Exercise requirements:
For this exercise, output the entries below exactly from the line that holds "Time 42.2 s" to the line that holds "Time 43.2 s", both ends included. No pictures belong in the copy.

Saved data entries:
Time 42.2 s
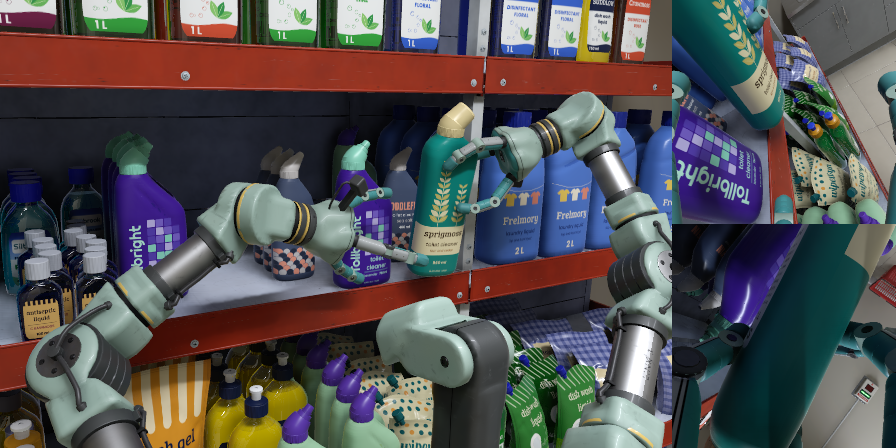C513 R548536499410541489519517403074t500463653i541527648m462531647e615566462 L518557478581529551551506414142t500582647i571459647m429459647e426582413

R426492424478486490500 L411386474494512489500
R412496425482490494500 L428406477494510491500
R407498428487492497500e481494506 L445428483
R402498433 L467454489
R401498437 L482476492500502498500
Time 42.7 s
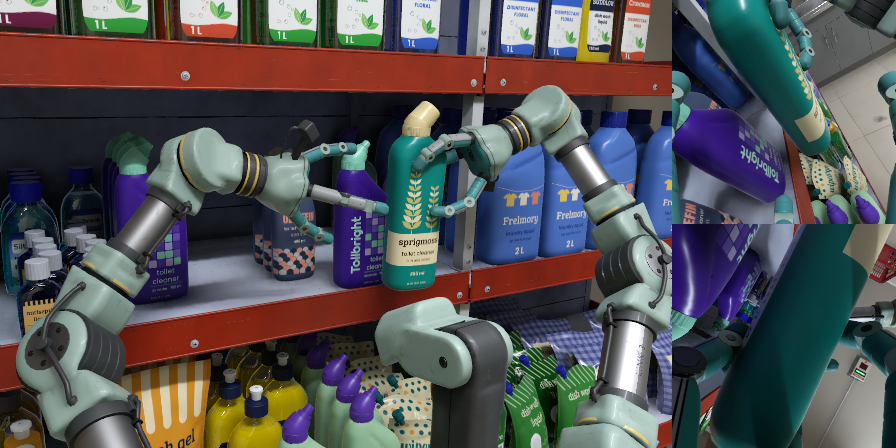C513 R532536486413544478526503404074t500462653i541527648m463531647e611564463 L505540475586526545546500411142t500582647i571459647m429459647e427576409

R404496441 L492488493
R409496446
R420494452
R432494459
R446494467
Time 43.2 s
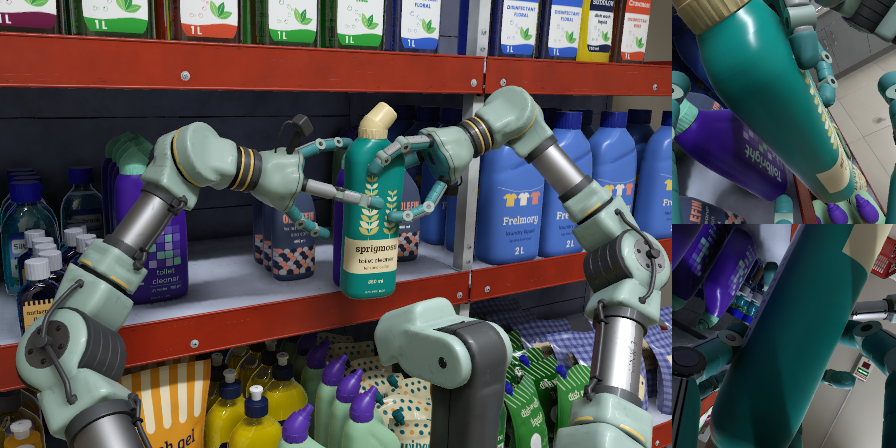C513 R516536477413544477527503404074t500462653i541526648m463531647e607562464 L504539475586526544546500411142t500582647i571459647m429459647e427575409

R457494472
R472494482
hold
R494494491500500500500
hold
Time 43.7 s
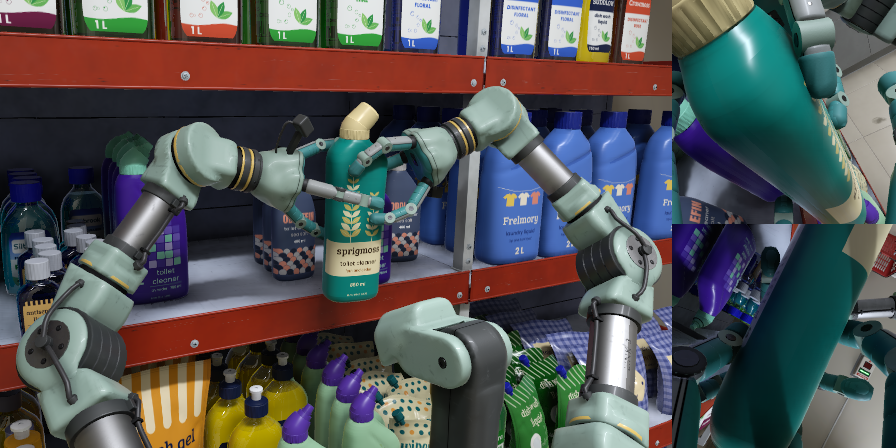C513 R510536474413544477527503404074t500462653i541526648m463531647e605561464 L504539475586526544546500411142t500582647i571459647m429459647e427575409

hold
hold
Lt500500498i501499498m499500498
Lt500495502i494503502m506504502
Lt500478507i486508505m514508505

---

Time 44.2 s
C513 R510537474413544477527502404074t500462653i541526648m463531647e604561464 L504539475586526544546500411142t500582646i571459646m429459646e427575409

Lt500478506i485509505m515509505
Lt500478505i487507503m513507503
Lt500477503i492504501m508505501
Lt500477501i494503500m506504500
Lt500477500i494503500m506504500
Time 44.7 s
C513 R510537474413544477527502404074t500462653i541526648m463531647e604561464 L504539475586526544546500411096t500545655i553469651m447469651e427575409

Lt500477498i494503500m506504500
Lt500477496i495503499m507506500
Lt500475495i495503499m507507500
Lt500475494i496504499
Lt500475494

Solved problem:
Time 42.2 s
C513 R548536499410541489519517403074t500463653i541527648m462531647e615566462 L518557478581529551551506414142t500582647i571459647m429459647e426582413

R426492424478486490500 L411386474494512489500
R412496425482490494500 L428406477494510491500
R407498428487492497500e481494506 L445428483
R402498433 L467454489
R401498437 L482476492500502498500
Time 42.7 s
C513 R532536486413544478526503404074t500462653i541527648m463531647e611564463 L505540475586526545546500411142t500582647i571459647m429459647e427576409

R404496441 L492488493
R409496446
R420494452
R432494459
R446494467
Time 43.2 s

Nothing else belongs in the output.